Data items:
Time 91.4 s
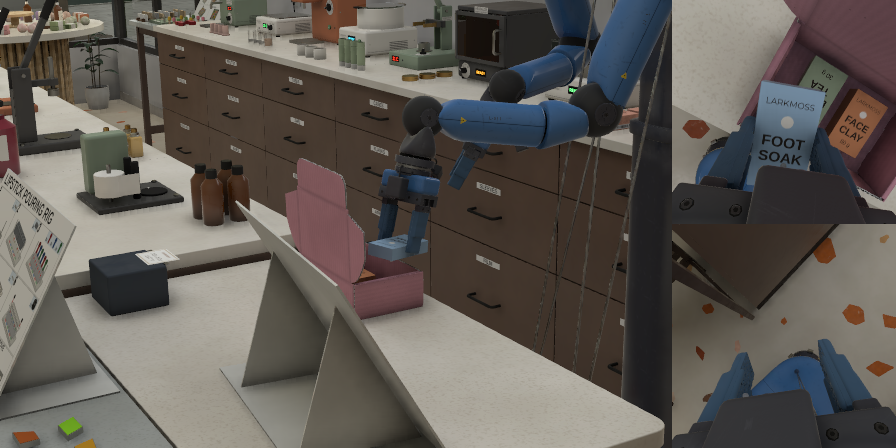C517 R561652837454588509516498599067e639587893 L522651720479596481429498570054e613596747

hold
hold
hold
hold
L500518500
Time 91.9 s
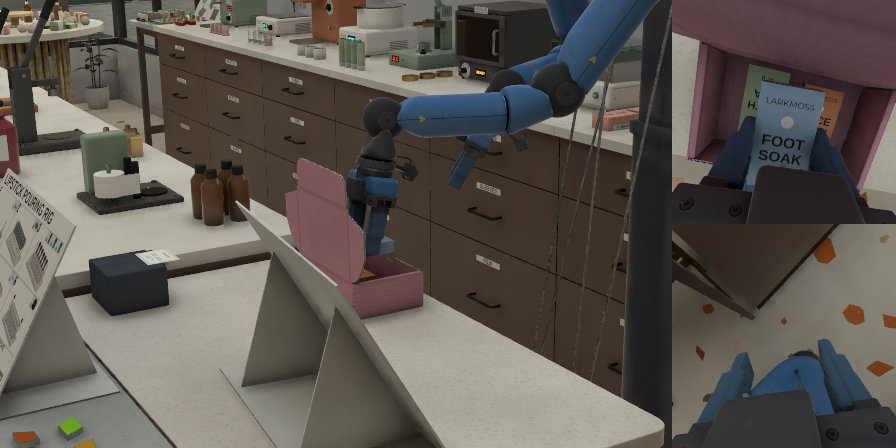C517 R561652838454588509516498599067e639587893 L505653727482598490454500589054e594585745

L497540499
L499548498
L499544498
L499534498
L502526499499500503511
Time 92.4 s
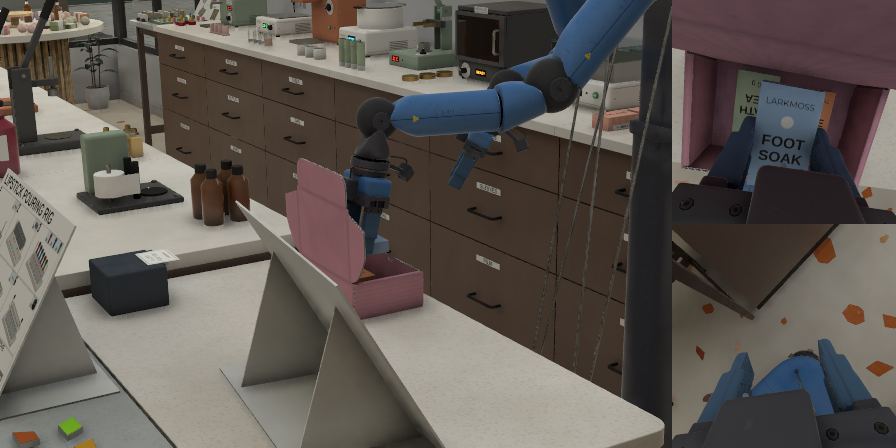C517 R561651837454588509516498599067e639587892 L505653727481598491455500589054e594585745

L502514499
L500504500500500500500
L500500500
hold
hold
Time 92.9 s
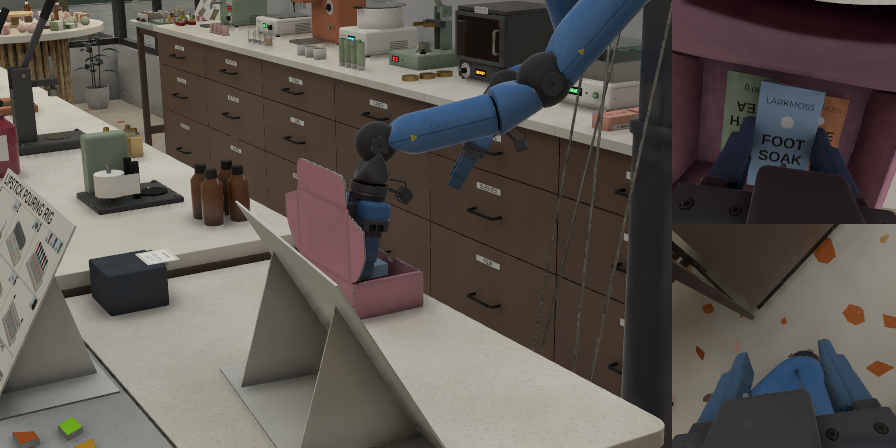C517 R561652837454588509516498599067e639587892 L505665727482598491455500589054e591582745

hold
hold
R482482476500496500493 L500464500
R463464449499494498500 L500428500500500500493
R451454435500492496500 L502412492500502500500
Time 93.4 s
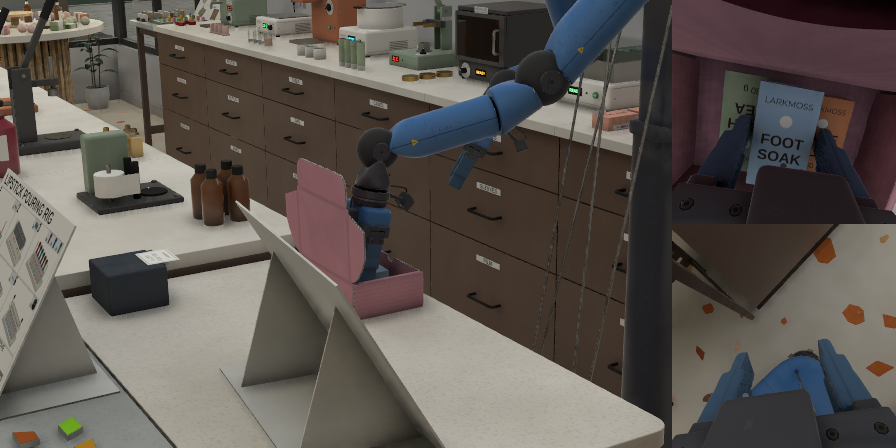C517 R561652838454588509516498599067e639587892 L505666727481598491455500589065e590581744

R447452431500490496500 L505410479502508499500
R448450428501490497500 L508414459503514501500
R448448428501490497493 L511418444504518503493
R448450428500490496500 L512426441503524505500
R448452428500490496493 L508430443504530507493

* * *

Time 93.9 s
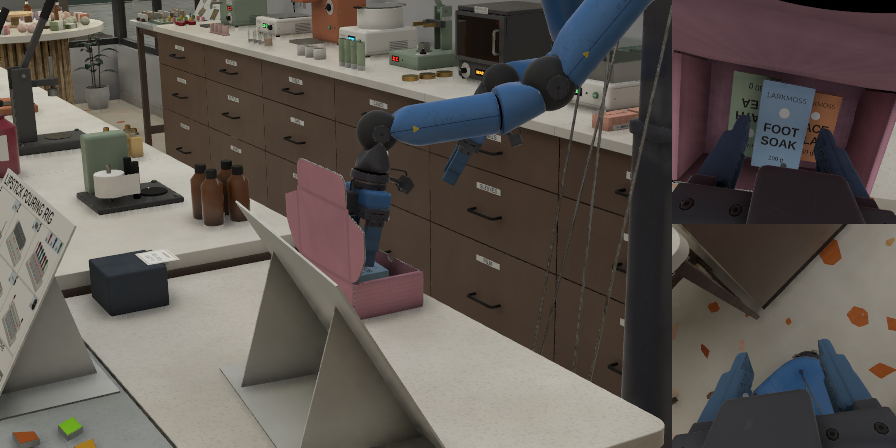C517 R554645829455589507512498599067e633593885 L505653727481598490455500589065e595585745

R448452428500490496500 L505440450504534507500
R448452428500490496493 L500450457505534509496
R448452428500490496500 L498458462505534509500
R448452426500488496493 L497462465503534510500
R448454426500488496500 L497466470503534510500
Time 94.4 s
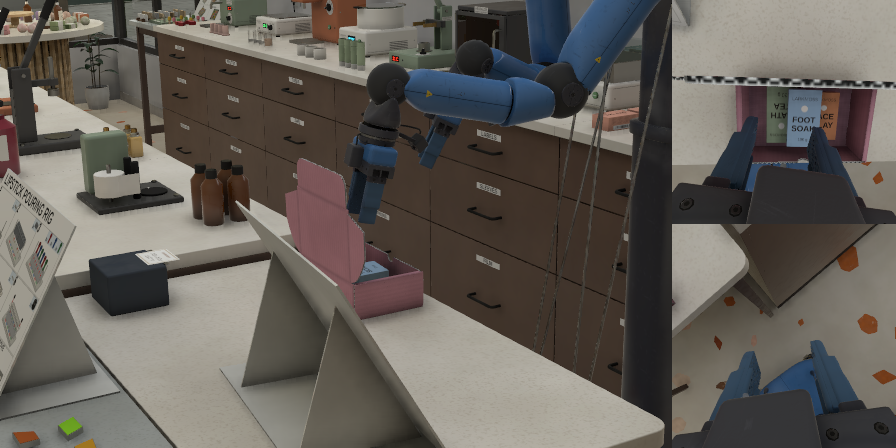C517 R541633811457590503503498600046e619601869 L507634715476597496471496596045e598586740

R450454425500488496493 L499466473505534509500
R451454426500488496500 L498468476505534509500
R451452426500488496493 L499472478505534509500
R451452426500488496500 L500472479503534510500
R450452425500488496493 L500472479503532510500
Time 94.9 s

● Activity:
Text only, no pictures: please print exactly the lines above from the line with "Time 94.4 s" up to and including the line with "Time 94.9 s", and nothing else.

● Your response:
Time 94.4 s
C517 R541633811457590503503498600046e619601869 L507634715476597496471496596045e598586740

R450454425500488496493 L499466473505534509500
R451454426500488496500 L498468476505534509500
R451452426500488496493 L499472478505534509500
R451452426500488496500 L500472479503534510500
R450452425500488496493 L500472479503532510500
Time 94.9 s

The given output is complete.